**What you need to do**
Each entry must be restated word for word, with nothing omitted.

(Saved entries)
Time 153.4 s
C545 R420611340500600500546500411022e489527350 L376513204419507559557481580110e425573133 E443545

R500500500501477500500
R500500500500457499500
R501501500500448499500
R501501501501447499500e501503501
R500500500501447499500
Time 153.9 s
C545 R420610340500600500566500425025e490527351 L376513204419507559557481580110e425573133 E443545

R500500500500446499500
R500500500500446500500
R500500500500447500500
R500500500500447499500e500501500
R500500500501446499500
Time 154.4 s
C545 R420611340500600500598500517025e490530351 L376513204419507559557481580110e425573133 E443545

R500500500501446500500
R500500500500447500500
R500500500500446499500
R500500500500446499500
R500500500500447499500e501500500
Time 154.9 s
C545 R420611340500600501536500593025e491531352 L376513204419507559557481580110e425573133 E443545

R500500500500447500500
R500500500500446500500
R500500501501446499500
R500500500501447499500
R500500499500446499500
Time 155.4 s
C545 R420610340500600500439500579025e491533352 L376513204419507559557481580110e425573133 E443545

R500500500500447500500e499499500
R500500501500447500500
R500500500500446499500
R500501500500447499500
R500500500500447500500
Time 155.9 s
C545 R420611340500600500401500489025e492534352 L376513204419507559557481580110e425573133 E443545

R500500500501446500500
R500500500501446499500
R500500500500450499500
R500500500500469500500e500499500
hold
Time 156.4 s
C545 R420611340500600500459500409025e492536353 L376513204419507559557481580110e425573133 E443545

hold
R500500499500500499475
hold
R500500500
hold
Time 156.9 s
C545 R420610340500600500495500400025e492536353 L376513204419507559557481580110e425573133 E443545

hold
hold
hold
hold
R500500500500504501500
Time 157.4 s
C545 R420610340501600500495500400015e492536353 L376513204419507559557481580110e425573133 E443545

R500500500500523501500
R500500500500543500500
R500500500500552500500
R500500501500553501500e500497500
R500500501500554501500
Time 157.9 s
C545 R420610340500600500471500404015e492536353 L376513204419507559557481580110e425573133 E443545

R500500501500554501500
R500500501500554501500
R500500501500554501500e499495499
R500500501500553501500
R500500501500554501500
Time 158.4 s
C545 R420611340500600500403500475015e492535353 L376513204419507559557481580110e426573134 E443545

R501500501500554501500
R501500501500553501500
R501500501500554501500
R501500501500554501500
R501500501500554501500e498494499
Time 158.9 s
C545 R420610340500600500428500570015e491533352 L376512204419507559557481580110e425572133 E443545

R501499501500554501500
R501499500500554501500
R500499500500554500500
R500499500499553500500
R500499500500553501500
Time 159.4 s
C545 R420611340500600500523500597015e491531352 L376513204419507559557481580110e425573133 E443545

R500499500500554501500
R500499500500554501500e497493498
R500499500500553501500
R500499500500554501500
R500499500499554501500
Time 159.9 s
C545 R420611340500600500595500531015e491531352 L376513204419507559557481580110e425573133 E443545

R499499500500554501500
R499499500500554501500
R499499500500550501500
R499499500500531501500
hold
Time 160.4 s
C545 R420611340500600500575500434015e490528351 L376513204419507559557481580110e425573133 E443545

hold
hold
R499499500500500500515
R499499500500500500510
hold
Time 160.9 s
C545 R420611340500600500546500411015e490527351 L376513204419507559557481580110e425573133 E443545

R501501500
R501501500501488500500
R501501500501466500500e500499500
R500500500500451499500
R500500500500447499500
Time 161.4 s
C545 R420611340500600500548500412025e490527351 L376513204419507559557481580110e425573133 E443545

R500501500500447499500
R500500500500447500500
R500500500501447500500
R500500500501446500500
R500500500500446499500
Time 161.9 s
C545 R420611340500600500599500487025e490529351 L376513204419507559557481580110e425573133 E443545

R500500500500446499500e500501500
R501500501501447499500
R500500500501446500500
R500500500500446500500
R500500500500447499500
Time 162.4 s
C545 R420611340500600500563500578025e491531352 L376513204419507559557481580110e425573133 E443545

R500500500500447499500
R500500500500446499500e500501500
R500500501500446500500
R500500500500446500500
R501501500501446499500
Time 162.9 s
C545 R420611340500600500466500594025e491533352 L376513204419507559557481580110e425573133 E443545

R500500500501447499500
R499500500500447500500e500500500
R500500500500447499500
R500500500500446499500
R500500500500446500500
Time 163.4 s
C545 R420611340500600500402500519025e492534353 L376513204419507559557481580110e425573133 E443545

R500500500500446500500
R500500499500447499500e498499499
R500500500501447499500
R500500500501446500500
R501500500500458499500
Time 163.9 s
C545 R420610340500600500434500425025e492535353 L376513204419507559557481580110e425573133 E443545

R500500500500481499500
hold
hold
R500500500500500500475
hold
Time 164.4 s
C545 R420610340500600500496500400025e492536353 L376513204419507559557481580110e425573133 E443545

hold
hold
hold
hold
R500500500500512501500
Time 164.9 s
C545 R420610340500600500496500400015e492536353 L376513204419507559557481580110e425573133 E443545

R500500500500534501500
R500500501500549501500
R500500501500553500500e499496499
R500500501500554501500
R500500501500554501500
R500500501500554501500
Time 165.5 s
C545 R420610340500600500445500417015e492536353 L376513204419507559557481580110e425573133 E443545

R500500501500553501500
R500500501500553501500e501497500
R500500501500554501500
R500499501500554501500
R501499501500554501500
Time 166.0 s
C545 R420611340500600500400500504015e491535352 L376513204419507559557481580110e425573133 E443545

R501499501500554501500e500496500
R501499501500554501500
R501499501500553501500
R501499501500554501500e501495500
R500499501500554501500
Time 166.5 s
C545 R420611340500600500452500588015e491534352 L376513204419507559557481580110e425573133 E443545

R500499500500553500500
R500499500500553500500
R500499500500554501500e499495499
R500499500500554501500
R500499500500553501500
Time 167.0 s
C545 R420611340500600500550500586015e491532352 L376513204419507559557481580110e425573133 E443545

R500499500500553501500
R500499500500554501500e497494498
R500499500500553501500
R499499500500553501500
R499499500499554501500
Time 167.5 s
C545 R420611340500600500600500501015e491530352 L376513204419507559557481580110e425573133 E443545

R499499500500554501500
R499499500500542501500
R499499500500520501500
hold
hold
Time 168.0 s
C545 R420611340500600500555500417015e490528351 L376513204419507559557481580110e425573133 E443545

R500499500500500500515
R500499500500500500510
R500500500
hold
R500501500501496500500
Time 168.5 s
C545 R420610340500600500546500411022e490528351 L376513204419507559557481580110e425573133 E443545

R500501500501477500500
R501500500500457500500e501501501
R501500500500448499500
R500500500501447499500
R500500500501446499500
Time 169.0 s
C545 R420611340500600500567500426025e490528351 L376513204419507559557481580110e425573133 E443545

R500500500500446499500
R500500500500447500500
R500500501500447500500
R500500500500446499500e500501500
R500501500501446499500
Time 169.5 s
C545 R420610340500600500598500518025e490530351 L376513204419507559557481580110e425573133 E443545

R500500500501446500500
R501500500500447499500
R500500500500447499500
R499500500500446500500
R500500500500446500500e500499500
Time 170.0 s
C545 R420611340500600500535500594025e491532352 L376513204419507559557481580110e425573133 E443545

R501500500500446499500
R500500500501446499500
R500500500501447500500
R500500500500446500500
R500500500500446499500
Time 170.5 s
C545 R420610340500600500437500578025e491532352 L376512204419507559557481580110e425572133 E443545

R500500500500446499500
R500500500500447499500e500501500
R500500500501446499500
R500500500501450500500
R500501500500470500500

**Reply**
Time 153.4 s
C545 R420611340500600500546500411022e489527350 L376513204419507559557481580110e425573133 E443545

R500500500501477500500
R500500500500457499500
R501501500500448499500
R501501501501447499500e501503501
R500500500501447499500
Time 153.9 s
C545 R420610340500600500566500425025e490527351 L376513204419507559557481580110e425573133 E443545

R500500500500446499500
R500500500500446500500
R500500500500447500500
R500500500500447499500e500501500
R500500500501446499500
Time 154.4 s
C545 R420611340500600500598500517025e490530351 L376513204419507559557481580110e425573133 E443545

R500500500501446500500
R500500500500447500500
R500500500500446499500
R500500500500446499500
R500500500500447499500e501500500
Time 154.9 s
C545 R420611340500600501536500593025e491531352 L376513204419507559557481580110e425573133 E443545

R500500500500447500500
R500500500500446500500
R500500501501446499500
R500500500501447499500
R500500499500446499500
Time 155.4 s
C545 R420610340500600500439500579025e491533352 L376513204419507559557481580110e425573133 E443545

R500500500500447500500e499499500
R500500501500447500500
R500500500500446499500
R500501500500447499500
R500500500500447500500
Time 155.9 s
C545 R420611340500600500401500489025e492534352 L376513204419507559557481580110e425573133 E443545

R500500500501446500500
R500500500501446499500
R500500500500450499500
R500500500500469500500e500499500
hold
Time 156.4 s
C545 R420611340500600500459500409025e492536353 L376513204419507559557481580110e425573133 E443545

hold
R500500499500500499475
hold
R500500500
hold
Time 156.9 s
C545 R420610340500600500495500400025e492536353 L376513204419507559557481580110e425573133 E443545

hold
hold
hold
hold
R500500500500504501500
Time 157.4 s
C545 R420610340501600500495500400015e492536353 L376513204419507559557481580110e425573133 E443545

R500500500500523501500
R500500500500543500500
R500500500500552500500
R500500501500553501500e500497500
R500500501500554501500
Time 157.9 s
C545 R420610340500600500471500404015e492536353 L376513204419507559557481580110e425573133 E443545

R500500501500554501500
R500500501500554501500
R500500501500554501500e499495499
R500500501500553501500
R500500501500554501500
Time 158.4 s
C545 R420611340500600500403500475015e492535353 L376513204419507559557481580110e426573134 E443545

R501500501500554501500
R501500501500553501500
R501500501500554501500
R501500501500554501500
R501500501500554501500e498494499
Time 158.9 s
C545 R420610340500600500428500570015e491533352 L376512204419507559557481580110e425572133 E443545

R501499501500554501500
R501499500500554501500
R500499500500554500500
R500499500499553500500
R500499500500553501500
Time 159.4 s
C545 R420611340500600500523500597015e491531352 L376513204419507559557481580110e425573133 E443545

R500499500500554501500
R500499500500554501500e497493498
R500499500500553501500
R500499500500554501500
R500499500499554501500
Time 159.9 s
C545 R420611340500600500595500531015e491531352 L376513204419507559557481580110e425573133 E443545

R499499500500554501500
R499499500500554501500
R499499500500550501500
R499499500500531501500
hold
Time 160.4 s
C545 R420611340500600500575500434015e490528351 L376513204419507559557481580110e425573133 E443545

hold
hold
R499499500500500500515
R499499500500500500510
hold
Time 160.9 s
C545 R420611340500600500546500411015e490527351 L376513204419507559557481580110e425573133 E443545

R501501500
R501501500501488500500
R501501500501466500500e500499500
R500500500500451499500
R500500500500447499500
Time 161.4 s
C545 R420611340500600500548500412025e490527351 L376513204419507559557481580110e425573133 E443545

R500501500500447499500
R500500500500447500500
R500500500501447500500
R500500500501446500500
R500500500500446499500
Time 161.9 s
C545 R420611340500600500599500487025e490529351 L376513204419507559557481580110e425573133 E443545

R500500500500446499500e500501500
R501500501501447499500
R500500500501446500500
R500500500500446500500
R500500500500447499500
Time 162.4 s
C545 R420611340500600500563500578025e491531352 L376513204419507559557481580110e425573133 E443545

R500500500500447499500
R500500500500446499500e500501500
R500500501500446500500
R500500500500446500500
R501501500501446499500
Time 162.9 s
C545 R420611340500600500466500594025e491533352 L376513204419507559557481580110e425573133 E443545

R500500500501447499500
R499500500500447500500e500500500
R500500500500447499500
R500500500500446499500
R500500500500446500500
Time 163.4 s
C545 R420611340500600500402500519025e492534353 L376513204419507559557481580110e425573133 E443545

R500500500500446500500
R500500499500447499500e498499499
R500500500501447499500
R500500500501446500500
R501500500500458499500
Time 163.9 s
C545 R420610340500600500434500425025e492535353 L376513204419507559557481580110e425573133 E443545

R500500500500481499500
hold
hold
R500500500500500500475
hold
Time 164.4 s
C545 R420610340500600500496500400025e492536353 L376513204419507559557481580110e425573133 E443545

hold
hold
hold
hold
R500500500500512501500
Time 164.9 s
C545 R420610340500600500496500400015e492536353 L376513204419507559557481580110e425573133 E443545

R500500500500534501500
R500500501500549501500
R500500501500553500500e499496499
R500500501500554501500
R500500501500554501500
R500500501500554501500
Time 165.5 s
C545 R420610340500600500445500417015e492536353 L376513204419507559557481580110e425573133 E443545

R500500501500553501500
R500500501500553501500e501497500
R500500501500554501500
R500499501500554501500
R501499501500554501500
Time 166.0 s
C545 R420611340500600500400500504015e491535352 L376513204419507559557481580110e425573133 E443545

R501499501500554501500e500496500
R501499501500554501500
R501499501500553501500
R501499501500554501500e501495500
R500499501500554501500
Time 166.5 s
C545 R420611340500600500452500588015e491534352 L376513204419507559557481580110e425573133 E443545

R500499500500553500500
R500499500500553500500
R500499500500554501500e499495499
R500499500500554501500
R500499500500553501500
Time 167.0 s
C545 R420611340500600500550500586015e491532352 L376513204419507559557481580110e425573133 E443545

R500499500500553501500
R500499500500554501500e497494498
R500499500500553501500
R499499500500553501500
R499499500499554501500
Time 167.5 s
C545 R420611340500600500600500501015e491530352 L376513204419507559557481580110e425573133 E443545

R499499500500554501500
R499499500500542501500
R499499500500520501500
hold
hold
Time 168.0 s
C545 R420611340500600500555500417015e490528351 L376513204419507559557481580110e425573133 E443545

R500499500500500500515
R500499500500500500510
R500500500
hold
R500501500501496500500
Time 168.5 s
C545 R420610340500600500546500411022e490528351 L376513204419507559557481580110e425573133 E443545

R500501500501477500500
R501500500500457500500e501501501
R501500500500448499500
R500500500501447499500
R500500500501446499500
Time 169.0 s
C545 R420611340500600500567500426025e490528351 L376513204419507559557481580110e425573133 E443545

R500500500500446499500
R500500500500447500500
R500500501500447500500
R500500500500446499500e500501500
R500501500501446499500
Time 169.5 s
C545 R420610340500600500598500518025e490530351 L376513204419507559557481580110e425573133 E443545

R500500500501446500500
R501500500500447499500
R500500500500447499500
R499500500500446500500
R500500500500446500500e500499500
Time 170.0 s
C545 R420611340500600500535500594025e491532352 L376513204419507559557481580110e425573133 E443545

R501500500500446499500
R500500500501446499500
R500500500501447500500
R500500500500446500500
R500500500500446499500
Time 170.5 s
C545 R420610340500600500437500578025e491532352 L376512204419507559557481580110e425572133 E443545

R500500500500446499500
R500500500500447499500e500501500
R500500500501446499500
R500500500501450500500
R500501500500470500500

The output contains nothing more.